Abstract
Introduzione: Il nervo laringeo ricorrente (RLN) mostra una variabilità anatomica sostanziale nel suo decorso, ramificazione e rapporti con punti di riferimento regionali come l'arteria tiroidea inferiore e la ghiandola tiroidea. Queste varianti sono determinanti principali della paralisi iatrogena delle corde vocali durante la chirurgia tiroidea e anteriore del collo.

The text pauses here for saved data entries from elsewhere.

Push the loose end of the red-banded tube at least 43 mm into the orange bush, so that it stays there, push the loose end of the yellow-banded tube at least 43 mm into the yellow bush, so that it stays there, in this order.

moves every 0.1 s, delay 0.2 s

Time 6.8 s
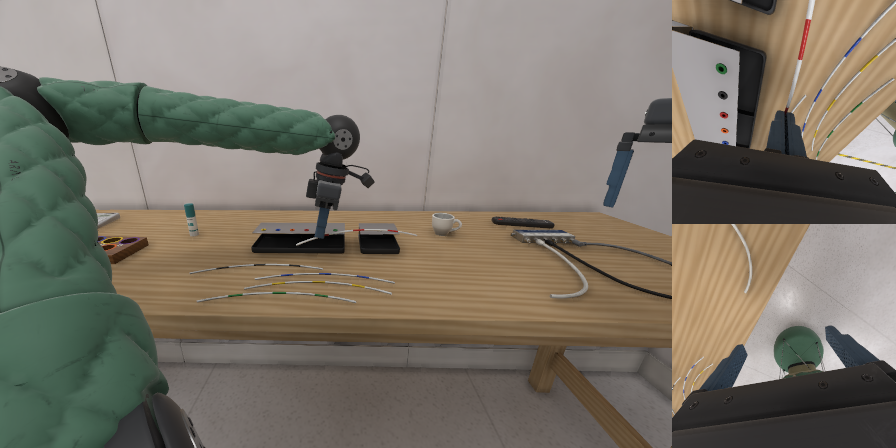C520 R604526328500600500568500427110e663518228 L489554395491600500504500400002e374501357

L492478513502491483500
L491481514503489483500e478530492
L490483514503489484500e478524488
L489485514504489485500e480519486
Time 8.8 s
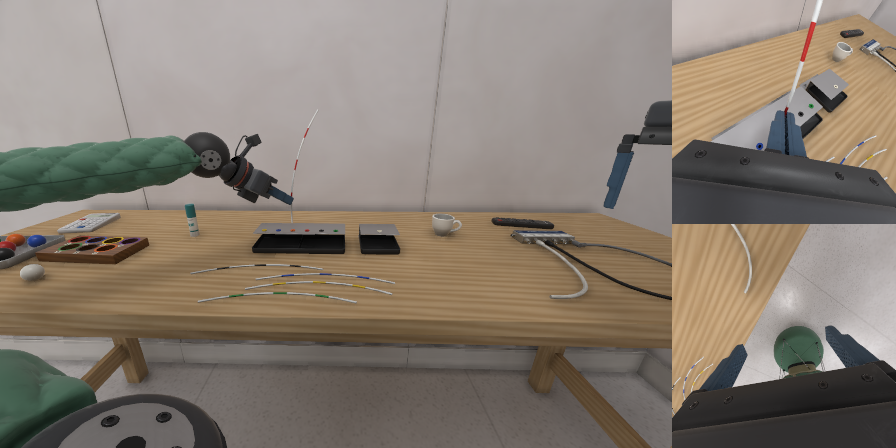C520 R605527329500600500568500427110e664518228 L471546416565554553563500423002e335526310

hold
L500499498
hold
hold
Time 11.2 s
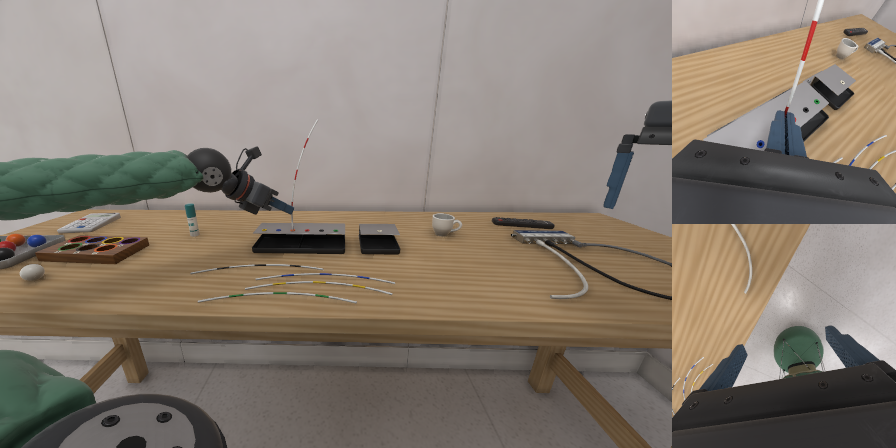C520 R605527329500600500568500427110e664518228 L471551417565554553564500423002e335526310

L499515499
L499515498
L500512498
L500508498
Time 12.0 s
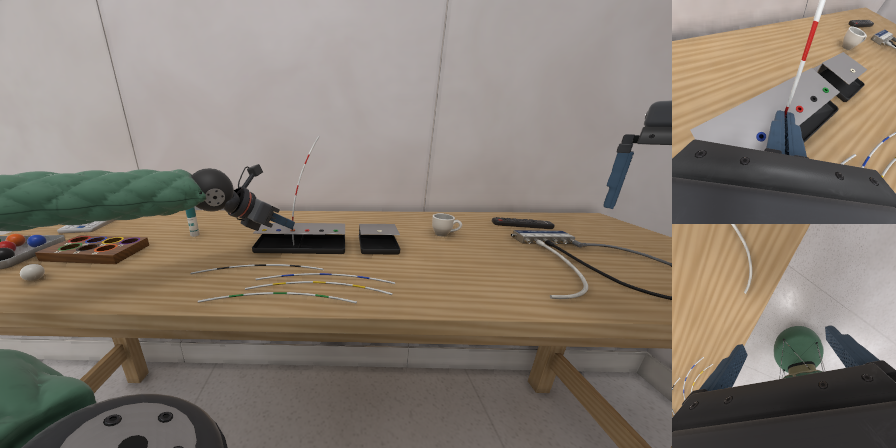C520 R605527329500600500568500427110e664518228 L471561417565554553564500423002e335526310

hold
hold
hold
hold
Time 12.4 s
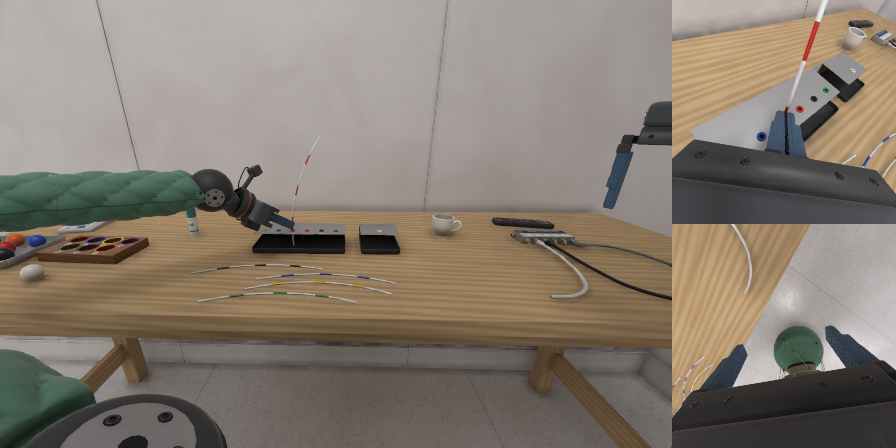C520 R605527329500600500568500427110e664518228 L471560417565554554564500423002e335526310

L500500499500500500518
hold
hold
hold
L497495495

Materiali e metodi: Questa sintesi narrativa e basata sui dati attinge a recenti meta-analisi di alta qualità e a grandi serie cadaveriche e operatorie focalizzate sulle varianti del RLN, inclusa la ramificazione extralaringea, il nervo laringeo non ricorrente (NRLN) e i rapporti neurovascolari e legamentosi. Le stime di prevalenza aggregate e l'affidabilità dei punti di riferimento sono riportate dagli studi originali senza ricalcolare le dimensioni dell'effetto.

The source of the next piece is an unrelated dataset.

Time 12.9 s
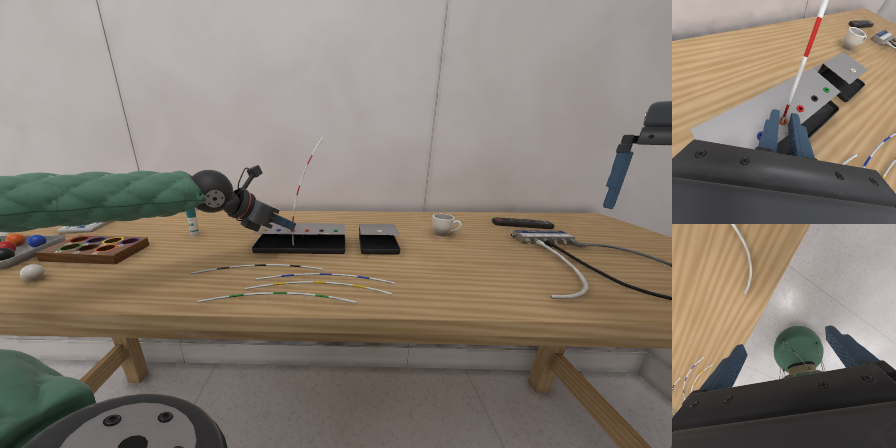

Risultati: Una meta-analisi di 28.387 nervi ha riscontrato ramificazione extralaringea in circa il 60% dei RLN complessivamente, con tassi più alti nelle coorti cadaveriche rispetto a quelle operatorie. Grandi dati aggregati su 14.269 nervi hanno confermato una marcata asimmetria laterale nel rapporto RLN-arteria tiroidea inferiore, con i nervi di sinistra prevalentemente posteriori e quelli di destra più spesso anteriori o tra i rami arteriosi. Studi cadaverici e intraoperatori sui punti di riferimento hanno mostrato che circa due terzi dei nervi ascendono nel solco tracheoesofageo, mentre oltre la metà entra in contatto con il legamento di Berry e una piccola ma importante minoranza lo attraversa. L'NRLN rimane raro, con una prevalenza aggregata di circa lo 0,7% a destra e una forte associazione con un'arteria succlavia aberrante.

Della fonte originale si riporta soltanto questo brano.